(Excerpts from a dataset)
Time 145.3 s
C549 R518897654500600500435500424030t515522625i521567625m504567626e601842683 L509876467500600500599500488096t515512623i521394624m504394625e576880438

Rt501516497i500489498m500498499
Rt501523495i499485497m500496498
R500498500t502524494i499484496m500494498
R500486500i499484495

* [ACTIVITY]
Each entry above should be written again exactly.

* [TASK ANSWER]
Time 145.3 s
C549 R518897654500600500435500424030t515522625i521567625m504567626e601842683 L509876467500600500599500488096t515512623i521394624m504394625e576880438

Rt501516497i500489498m500498499
Rt501523495i499485497m500496498
R500498500t502524494i499484496m500494498
R500486500i499484495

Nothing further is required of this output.